Sin agua apenas sobreviviríamos entre tres y cinco días, mientras que sin comer podríamos aguantar semanas. Este líquido es básico para el funcionamiento del organismo: forma la sangre, fluye por el cuerpo, transporta oxígeno y nutrientes a las células, nos ayuda a eliminar los productos de desecho del cuerpo y contribuye a mantener la temperatura corporal, entre otras muchas funciones. De ahí que la sed sea uno de los impulsos instintivos de supervivencia más poderosos que existen.
Ahora bien, ¿cómo controla el cerebro cuándo necesitamos beber y cuánto? Hasta el momento se solía pensar que cambios en el volumen de la sangre o en su concentración era lo que nos empujaba a buscar agua. No obstante, esa teoría planteaba algunas incongruencias: por ejemplo, un vaso de este líquido consigue saciar la sed en segundos, mucho antes de que el agua llegue al torrente sanguíneo, un proceso que requiere decenas de minutos. Y cuando comemos, sentimos sed de forma inmediata y no una vez que la comida se digiere, es absorbida y llega a la sangre.
“Hasta el momento era un misterio en ciencia de qué forma el cerebro lograba anticipar desequilibrios futuros en la sangre y provocar sed”, explica el investigador Zachary Knight, de la Universidad de California San Francisco (EEUU).
Este químico lideró un estudio, que recoge la revista Nature, con el que descubrió que existen una serie de neuronas encargadas de realizar predicciones en tiempo real sobre cómo la comida y bebida que estamos tomando influirá en el futuro inmediato en el equilibrio de los fluidos corporales. Y “como resultado de esas predicciones, ajustan nuestro comportamiento de ingesta de agua”, señala Knight.
Junto a su equipo, este investigador logró registrar por primera vez la actividad de las neuronas encargadas de la sed en ratones. Estas neuronas están ubicadas en el órgano subfornical, una pequeña estructura situada fuera de la barrera hematoencefálica cerebral, y observó que reciben señales procedentes de la boca mientras tomamos alimentos o bebidas.
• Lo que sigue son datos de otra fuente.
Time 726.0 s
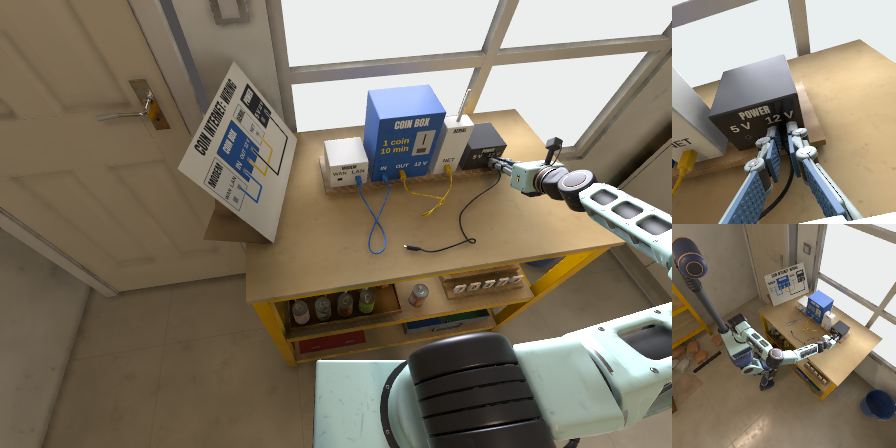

Esas señales les envían información acerca de cuánta agua o comida estamos tomando. Y entonces estas neuronas, que también monitorizan de forma continua el volumen y la composición del torrente sanguíneo, realizan predicciones de cómo cambiará el equilibrio de fluidos del organismo en los próximos minutos, cuando los alimentos se absorban.
“Esas señales que reciben desde la cavidad oral permiten a las neuronas provocarnos la sensación de sed de forma preventiva como respuesta a la ingesta de comida, por ejemplo, de manera que no se produzcan desequilibrios en la sangre una vez que se absorben los alimentos”, afirma Knight. Y también nos generan la sensación de saciedad tras beber un vaso de agua, cuando calculan que la cantidad que hemos tomado de este líquido es suficiente.
Ahora bien, qué tipo de señales envían los receptores de la boca a estas neuronas reguladoras de la sed se desconoce. En su estudio, los investigadores de la Universidad de California San Francisco identificaron que una de esas señales tiene que ver con la temperatura: al parecer, el consumo de líquidos fríos reduce la actividad de las neuronas de la sed de forma más contundente que el de bebidas calientes.
“De hecho, hemos demostrado que tan solo refrescándole la lengua a un ratón somos capaces de aplacar la actividad de sus neuronas de la sed. Y eso explica por qué la gente considera que las bebidas frías calman antes la sed”, comenta Knight.